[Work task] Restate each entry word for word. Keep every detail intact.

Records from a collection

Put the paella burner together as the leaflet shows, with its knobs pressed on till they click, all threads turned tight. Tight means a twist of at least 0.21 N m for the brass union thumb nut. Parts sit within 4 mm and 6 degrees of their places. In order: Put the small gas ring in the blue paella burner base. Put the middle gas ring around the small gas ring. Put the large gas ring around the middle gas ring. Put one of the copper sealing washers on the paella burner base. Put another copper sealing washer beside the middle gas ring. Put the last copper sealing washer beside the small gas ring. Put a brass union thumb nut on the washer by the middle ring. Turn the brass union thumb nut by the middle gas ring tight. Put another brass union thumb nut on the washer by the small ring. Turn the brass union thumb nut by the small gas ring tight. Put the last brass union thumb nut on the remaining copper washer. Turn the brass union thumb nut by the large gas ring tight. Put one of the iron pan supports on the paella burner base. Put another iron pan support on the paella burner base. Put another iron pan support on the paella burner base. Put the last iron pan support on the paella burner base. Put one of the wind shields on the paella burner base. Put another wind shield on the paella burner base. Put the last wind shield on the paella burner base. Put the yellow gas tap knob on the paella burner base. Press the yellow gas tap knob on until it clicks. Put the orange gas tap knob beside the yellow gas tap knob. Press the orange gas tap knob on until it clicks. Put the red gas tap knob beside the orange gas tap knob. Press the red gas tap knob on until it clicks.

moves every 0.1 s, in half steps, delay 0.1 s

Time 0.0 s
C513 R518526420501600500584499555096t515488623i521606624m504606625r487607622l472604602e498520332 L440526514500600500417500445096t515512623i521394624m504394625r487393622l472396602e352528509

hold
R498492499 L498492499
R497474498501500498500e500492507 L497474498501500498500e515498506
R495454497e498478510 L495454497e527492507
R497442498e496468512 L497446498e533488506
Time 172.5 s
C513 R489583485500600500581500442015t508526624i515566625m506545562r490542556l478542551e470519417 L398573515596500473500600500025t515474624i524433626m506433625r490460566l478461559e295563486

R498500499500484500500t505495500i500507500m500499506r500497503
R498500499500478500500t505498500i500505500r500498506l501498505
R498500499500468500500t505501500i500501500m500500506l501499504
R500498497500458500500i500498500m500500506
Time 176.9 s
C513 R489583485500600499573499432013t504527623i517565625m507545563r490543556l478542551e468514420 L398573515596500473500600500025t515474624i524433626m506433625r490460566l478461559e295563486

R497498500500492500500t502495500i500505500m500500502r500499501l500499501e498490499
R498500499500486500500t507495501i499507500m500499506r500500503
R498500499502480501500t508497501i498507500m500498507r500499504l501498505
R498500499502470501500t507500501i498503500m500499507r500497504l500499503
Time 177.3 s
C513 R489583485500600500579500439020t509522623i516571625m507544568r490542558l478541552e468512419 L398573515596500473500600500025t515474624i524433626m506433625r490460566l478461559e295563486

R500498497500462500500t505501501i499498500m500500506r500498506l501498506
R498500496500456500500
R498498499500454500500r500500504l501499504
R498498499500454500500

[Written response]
Put the paella burner together as the leaflet shows, with its knobs pressed on till they click, all threads turned tight. Tight means a twist of at least 0.21 N m for the brass union thumb nut. Parts sit within 4 mm and 6 degrees of their places. In order: Put the small gas ring in the blue paella burner base. Put the middle gas ring around the small gas ring. Put the large gas ring around the middle gas ring. Put one of the copper sealing washers on the paella burner base. Put another copper sealing washer beside the middle gas ring. Put the last copper sealing washer beside the small gas ring. Put a brass union thumb nut on the washer by the middle ring. Turn the brass union thumb nut by the middle gas ring tight. Put another brass union thumb nut on the washer by the small ring. Turn the brass union thumb nut by the small gas ring tight. Put the last brass union thumb nut on the remaining copper washer. Turn the brass union thumb nut by the large gas ring tight. Put one of the iron pan supports on the paella burner base. Put another iron pan support on the paella burner base. Put another iron pan support on the paella burner base. Put the last iron pan support on the paella burner base. Put one of the wind shields on the paella burner base. Put another wind shield on the paella burner base. Put the last wind shield on the paella burner base. Put the yellow gas tap knob on the paella burner base. Press the yellow gas tap knob on until it clicks. Put the orange gas tap knob beside the yellow gas tap knob. Press the orange gas tap knob on until it clicks. Put the red gas tap knob beside the orange gas tap knob. Press the red gas tap knob on until it clicks.

moves every 0.1 s, in half steps, delay 0.1 s

Time 0.0 s
C513 R518526420501600500584499555096t515488623i521606624m504606625r487607622l472604602e498520332 L440526514500600500417500445096t515512623i521394624m504394625r487393622l472396602e352528509

hold
R498492499 L498492499
R497474498501500498500e500492507 L497474498501500498500e515498506
R495454497e498478510 L495454497e527492507
R497442498e496468512 L497446498e533488506
Time 172.5 s
C513 R489583485500600500581500442015t508526624i515566625m506545562r490542556l478542551e470519417 L398573515596500473500600500025t515474624i524433626m506433625r490460566l478461559e295563486

R498500499500484500500t505495500i500507500m500499506r500497503
R498500499500478500500t505498500i500505500r500498506l501498505
R498500499500468500500t505501500i500501500m500500506l501499504
R500498497500458500500i500498500m500500506
Time 176.9 s
C513 R489583485500600499573499432013t504527623i517565625m507545563r490543556l478542551e468514420 L398573515596500473500600500025t515474624i524433626m506433625r490460566l478461559e295563486

R497498500500492500500t502495500i500505500m500500502r500499501l500499501e498490499
R498500499500486500500t507495501i499507500m500499506r500500503
R498500499502480501500t508497501i498507500m500498507r500499504l501498505
R498500499502470501500t507500501i498503500m500499507r500497504l500499503
Time 177.3 s
C513 R489583485500600500579500439020t509522623i516571625m507544568r490542558l478541552e468512419 L398573515596500473500600500025t515474624i524433626m506433625r490460566l478461559e295563486

R500498497500462500500t505501501i499498500m500500506r500498506l501498506
R498500496500456500500
R498498499500454500500r500500504l501499504
R498498499500454500500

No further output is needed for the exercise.